14 grudnia 2021
Paweł Wojtyga
Autor
Paweł Wojtyga

Trzy przepisy na zimowe dni.

Dzisiejszy wpis dedykuję zimowym potrawom. Robi się już coraz chłodniej, dlatego powinniśmy zmienić nasze kulinarne kreacje na bardziej kaloryczne i solidne.

Pierwszą propozycją jest danie, które zachwycało swoim smakiem niejedną uczestniczkę wieczorów panieńskich, organizowanych w naszej krakowskiej szkole gotowania.

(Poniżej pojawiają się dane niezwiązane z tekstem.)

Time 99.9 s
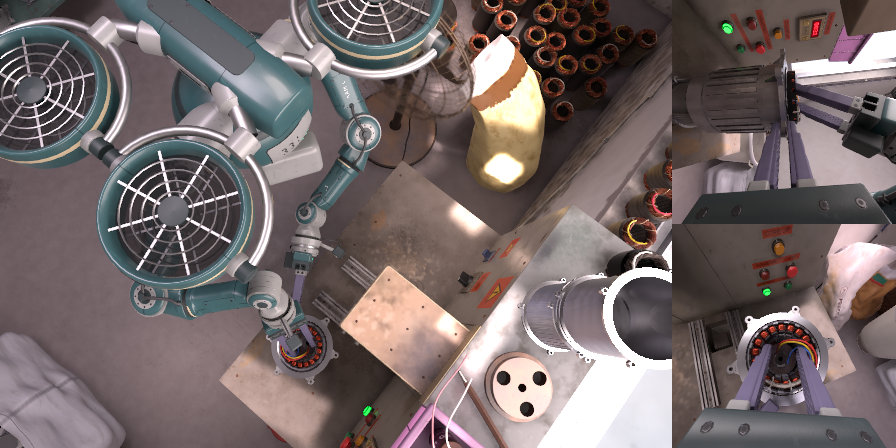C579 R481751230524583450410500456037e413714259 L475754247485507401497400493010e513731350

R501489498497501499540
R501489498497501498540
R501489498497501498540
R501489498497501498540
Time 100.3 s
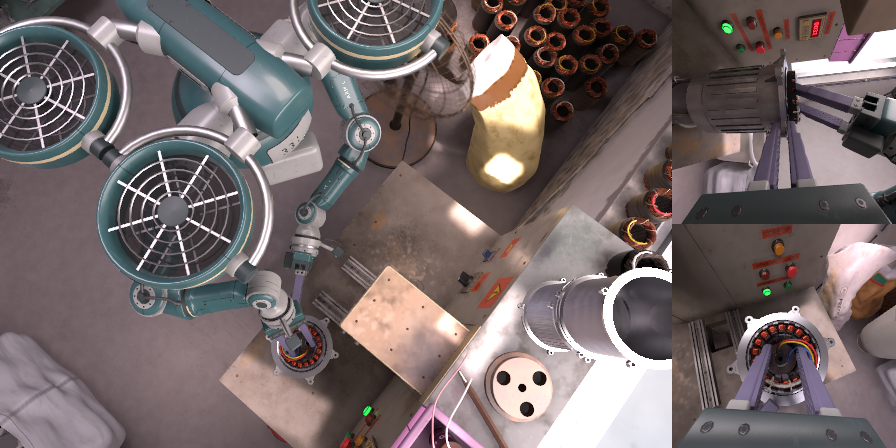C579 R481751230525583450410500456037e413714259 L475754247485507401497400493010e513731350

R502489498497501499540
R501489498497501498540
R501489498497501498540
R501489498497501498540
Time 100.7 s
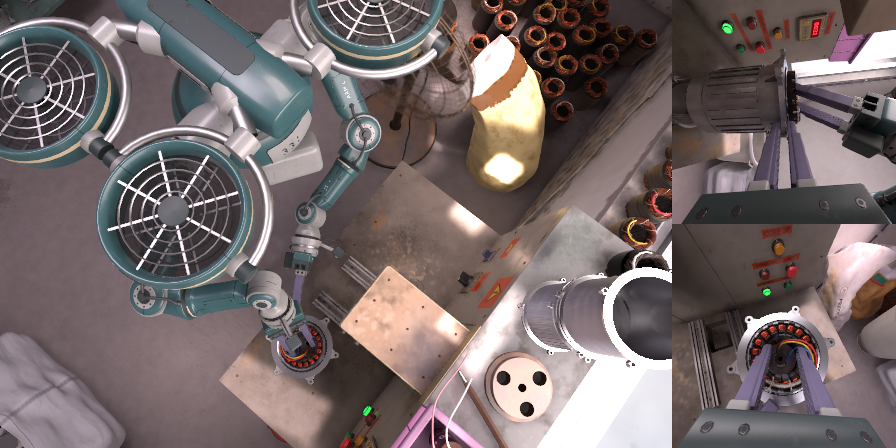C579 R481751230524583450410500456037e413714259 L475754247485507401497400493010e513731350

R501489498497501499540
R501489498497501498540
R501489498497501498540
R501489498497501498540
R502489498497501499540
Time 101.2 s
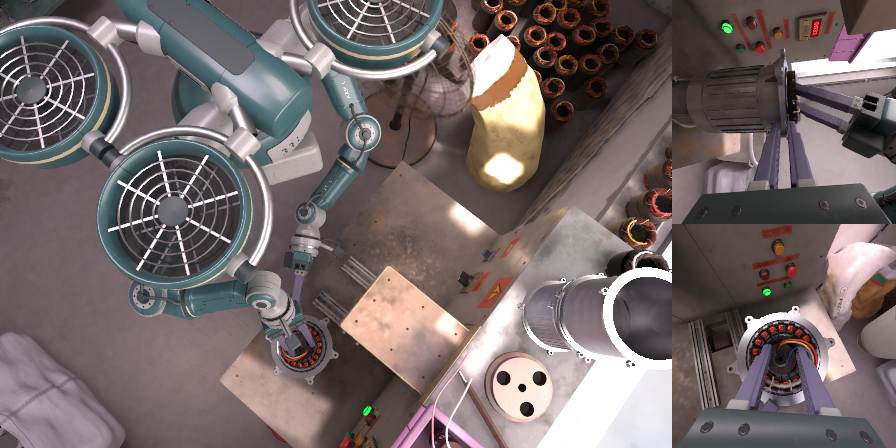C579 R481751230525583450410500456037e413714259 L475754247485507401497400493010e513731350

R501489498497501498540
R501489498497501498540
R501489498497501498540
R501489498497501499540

Jest to danie solidne, którym swobodnie można się najeść. Podczas szkoleń z gotowania zawsze podkreślamy fakt, że ważnym jest, aby przed gotowaniem składników w zupie wcześniej je podsmażyć. Podsmażanie wyciąga z produktów mocniejszy smak i finalnie prowadzi to bardziej aromatycznego efektu ostatecznego.

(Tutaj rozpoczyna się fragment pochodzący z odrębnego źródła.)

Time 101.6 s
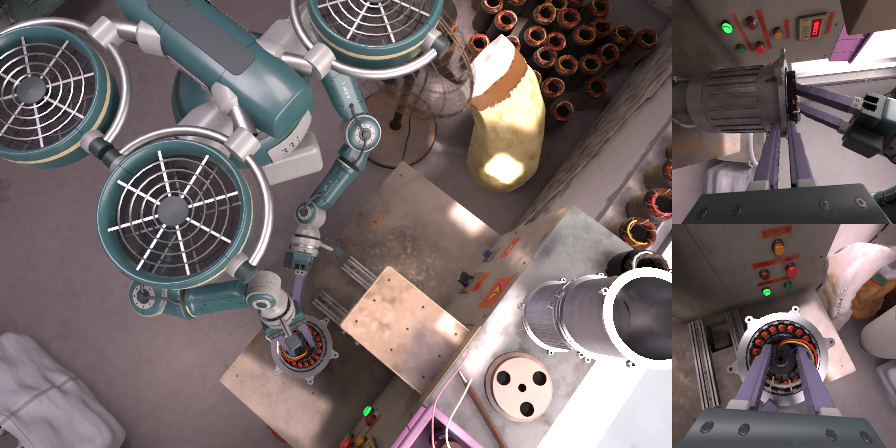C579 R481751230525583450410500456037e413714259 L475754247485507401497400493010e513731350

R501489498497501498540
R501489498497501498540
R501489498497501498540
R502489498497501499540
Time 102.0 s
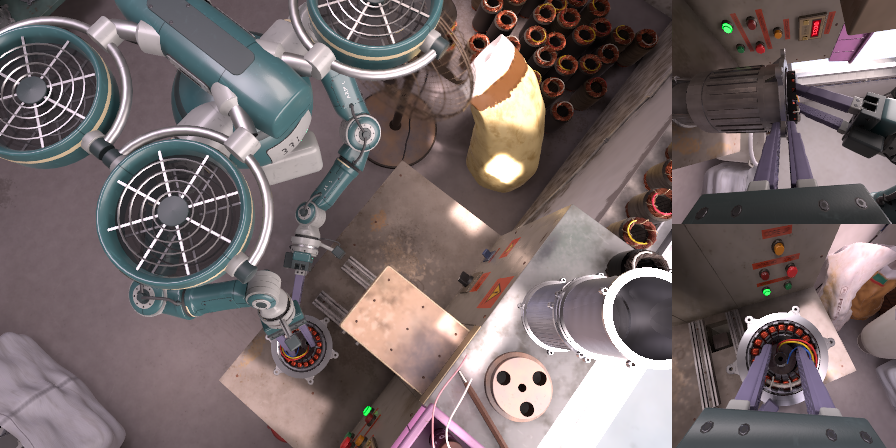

Ciorba perisorare z knelkami drobiowymi

cebula 1000g

marchew 600g

seler 600g

czosnek 300g

ogórek szklarniowy 800g

ziemniaki 400g

pierś z kurczaka 600g

śmietana 30% 100ml

śmietana 18% 400ml

nać pietruszki 100g

bulion 1500ml

jaja 5 szt.

sól, pieprz

masło 300g

bulion 1500ml

mąka kukurydziana 100g

Sporządzić zakwas: Wymieszać 1l przegotowanej ciepłej wody, 5 łyżek mąki kukurydzianej, 4 ząbki rozgniecionego czosnku, 3 ziela angielskie, 4 liście laurowe, przykryć ścierką (mieszać codziennie suchą drewnianą łyżką), po około 3 dniach w temperaturze pokojowej powstaje zakwas.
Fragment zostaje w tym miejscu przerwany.